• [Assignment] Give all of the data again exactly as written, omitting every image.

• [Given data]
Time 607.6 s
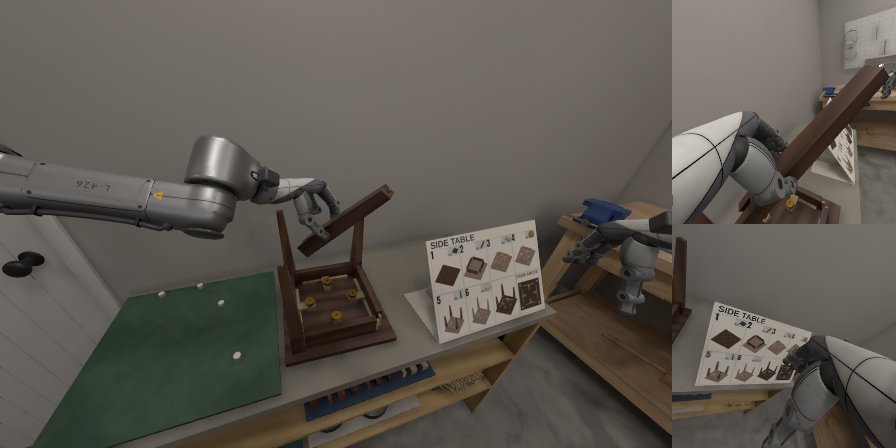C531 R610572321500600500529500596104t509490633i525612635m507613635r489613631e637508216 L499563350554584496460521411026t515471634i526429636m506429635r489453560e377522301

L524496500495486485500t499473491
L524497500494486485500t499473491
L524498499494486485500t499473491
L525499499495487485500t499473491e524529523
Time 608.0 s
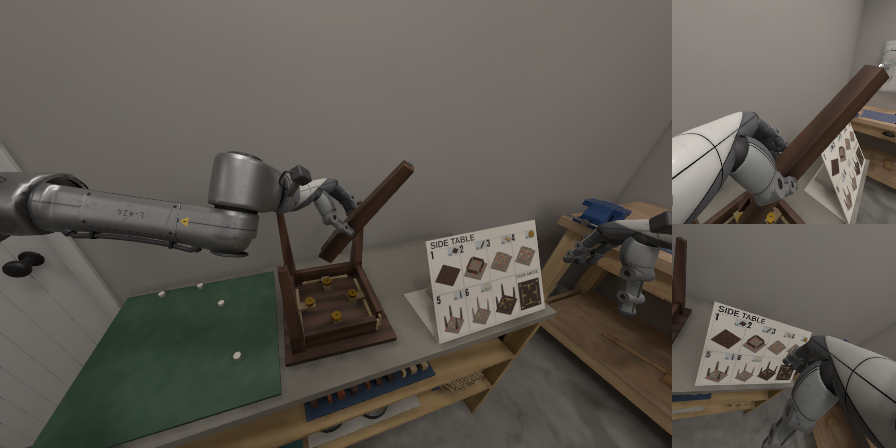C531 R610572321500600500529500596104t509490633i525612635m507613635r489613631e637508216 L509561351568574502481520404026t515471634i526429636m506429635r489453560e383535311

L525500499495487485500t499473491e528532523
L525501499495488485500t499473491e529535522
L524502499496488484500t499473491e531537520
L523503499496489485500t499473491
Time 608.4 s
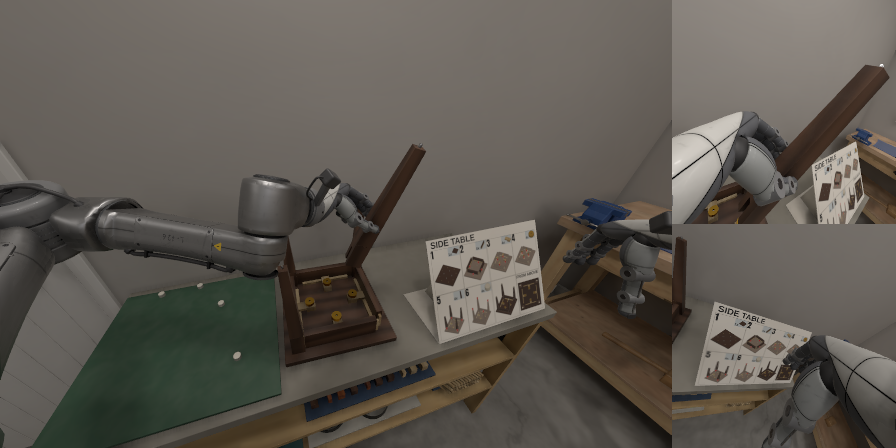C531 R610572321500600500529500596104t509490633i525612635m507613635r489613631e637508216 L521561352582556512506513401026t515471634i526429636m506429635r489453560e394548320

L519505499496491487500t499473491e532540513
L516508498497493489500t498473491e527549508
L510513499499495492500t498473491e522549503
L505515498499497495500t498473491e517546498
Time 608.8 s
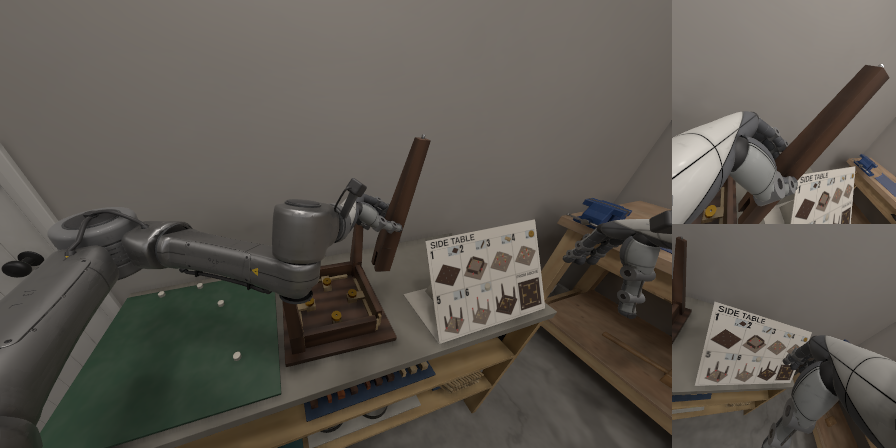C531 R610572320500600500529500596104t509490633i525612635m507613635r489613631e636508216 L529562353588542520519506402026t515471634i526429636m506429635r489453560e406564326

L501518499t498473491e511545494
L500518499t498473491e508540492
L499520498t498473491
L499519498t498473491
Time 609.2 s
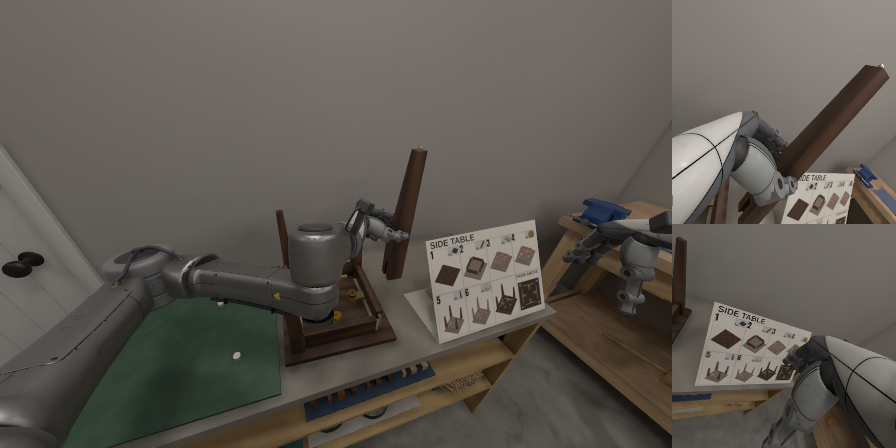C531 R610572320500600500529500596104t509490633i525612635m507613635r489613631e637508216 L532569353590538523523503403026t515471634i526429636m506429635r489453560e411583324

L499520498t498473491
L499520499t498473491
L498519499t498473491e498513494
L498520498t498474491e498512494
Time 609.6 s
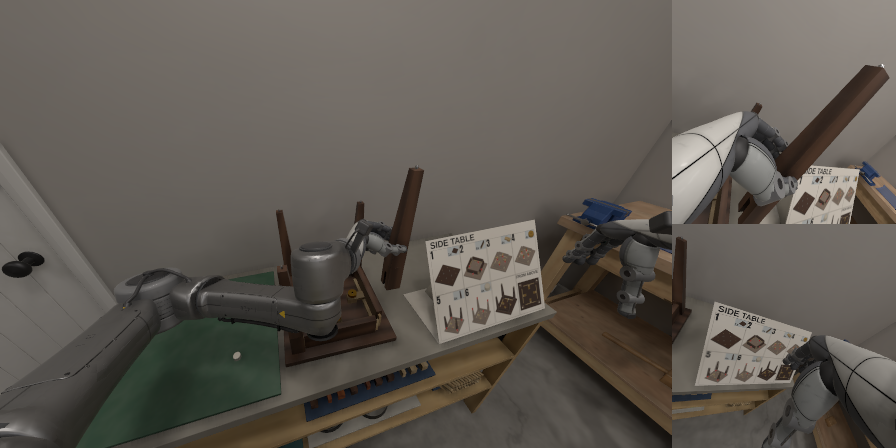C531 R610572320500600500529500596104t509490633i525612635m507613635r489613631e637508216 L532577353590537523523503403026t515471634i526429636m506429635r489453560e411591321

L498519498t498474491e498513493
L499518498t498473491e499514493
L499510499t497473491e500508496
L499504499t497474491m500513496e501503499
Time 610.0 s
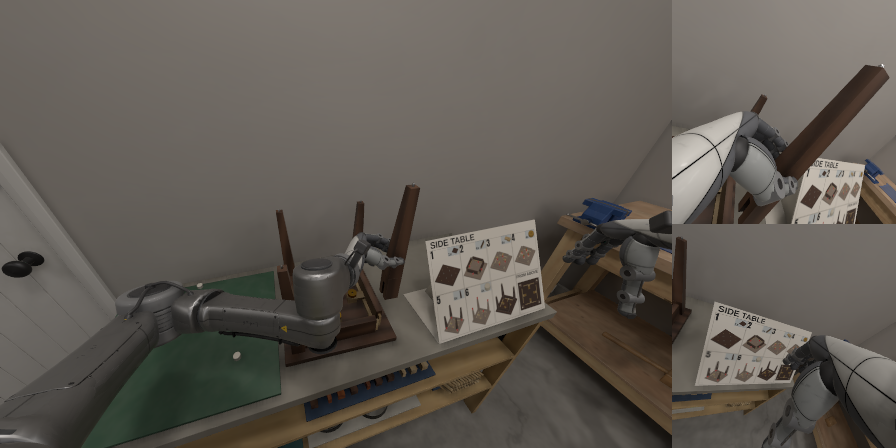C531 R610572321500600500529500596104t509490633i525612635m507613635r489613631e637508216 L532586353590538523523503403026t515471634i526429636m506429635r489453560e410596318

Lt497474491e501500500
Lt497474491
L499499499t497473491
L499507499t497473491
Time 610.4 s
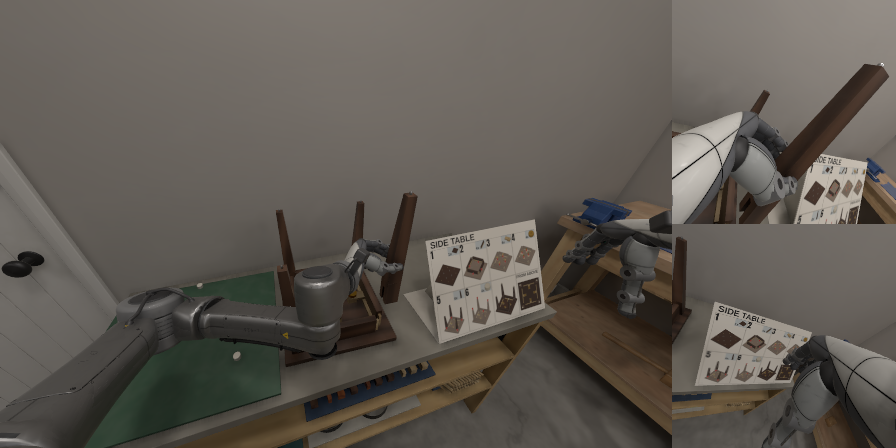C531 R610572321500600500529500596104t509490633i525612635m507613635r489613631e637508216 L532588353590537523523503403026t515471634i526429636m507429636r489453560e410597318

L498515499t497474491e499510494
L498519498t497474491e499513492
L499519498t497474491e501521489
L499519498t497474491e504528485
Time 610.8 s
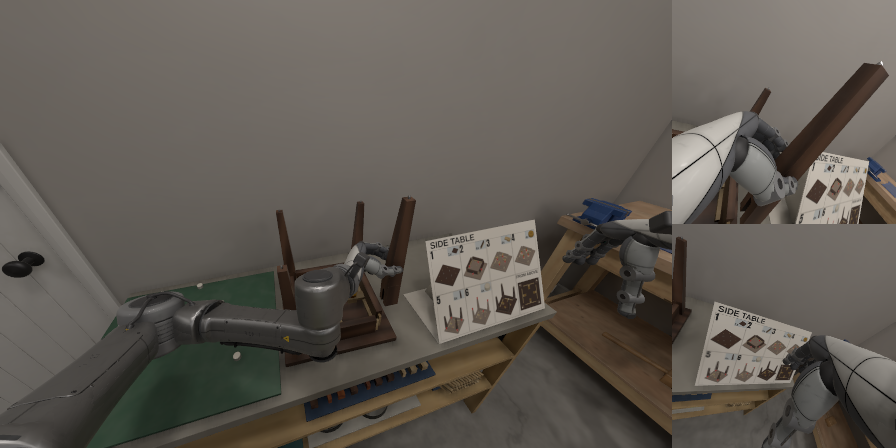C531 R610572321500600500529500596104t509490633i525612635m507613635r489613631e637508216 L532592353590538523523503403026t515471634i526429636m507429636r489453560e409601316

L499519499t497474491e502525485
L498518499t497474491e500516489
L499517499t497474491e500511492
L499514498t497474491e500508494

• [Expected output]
Time 607.6 s
C531 R610572321500600500529500596104t509490633i525612635m507613635r489613631e637508216 L499563350554584496460521411026t515471634i526429636m506429635r489453560e377522301

L524496500495486485500t499473491
L524497500494486485500t499473491
L524498499494486485500t499473491
L525499499495487485500t499473491e524529523
Time 608.0 s
C531 R610572321500600500529500596104t509490633i525612635m507613635r489613631e637508216 L509561351568574502481520404026t515471634i526429636m506429635r489453560e383535311

L525500499495487485500t499473491e528532523
L525501499495488485500t499473491e529535522
L524502499496488484500t499473491e531537520
L523503499496489485500t499473491
Time 608.4 s
C531 R610572321500600500529500596104t509490633i525612635m507613635r489613631e637508216 L521561352582556512506513401026t515471634i526429636m506429635r489453560e394548320

L519505499496491487500t499473491e532540513
L516508498497493489500t498473491e527549508
L510513499499495492500t498473491e522549503
L505515498499497495500t498473491e517546498
Time 608.8 s
C531 R610572320500600500529500596104t509490633i525612635m507613635r489613631e636508216 L529562353588542520519506402026t515471634i526429636m506429635r489453560e406564326

L501518499t498473491e511545494
L500518499t498473491e508540492
L499520498t498473491
L499519498t498473491
Time 609.2 s
C531 R610572320500600500529500596104t509490633i525612635m507613635r489613631e637508216 L532569353590538523523503403026t515471634i526429636m506429635r489453560e411583324

L499520498t498473491
L499520499t498473491
L498519499t498473491e498513494
L498520498t498474491e498512494
Time 609.6 s
C531 R610572320500600500529500596104t509490633i525612635m507613635r489613631e637508216 L532577353590537523523503403026t515471634i526429636m506429635r489453560e411591321

L498519498t498474491e498513493
L499518498t498473491e499514493
L499510499t497473491e500508496
L499504499t497474491m500513496e501503499
Time 610.0 s
C531 R610572321500600500529500596104t509490633i525612635m507613635r489613631e637508216 L532586353590538523523503403026t515471634i526429636m506429635r489453560e410596318

Lt497474491e501500500
Lt497474491
L499499499t497473491
L499507499t497473491
Time 610.4 s
C531 R610572321500600500529500596104t509490633i525612635m507613635r489613631e637508216 L532588353590537523523503403026t515471634i526429636m507429636r489453560e410597318

L498515499t497474491e499510494
L498519498t497474491e499513492
L499519498t497474491e501521489
L499519498t497474491e504528485
Time 610.8 s
C531 R610572321500600500529500596104t509490633i525612635m507613635r489613631e637508216 L532592353590538523523503403026t515471634i526429636m507429636r489453560e409601316

L499519499t497474491e502525485
L498518499t497474491e500516489
L499517499t497474491e500511492
L499514498t497474491e500508494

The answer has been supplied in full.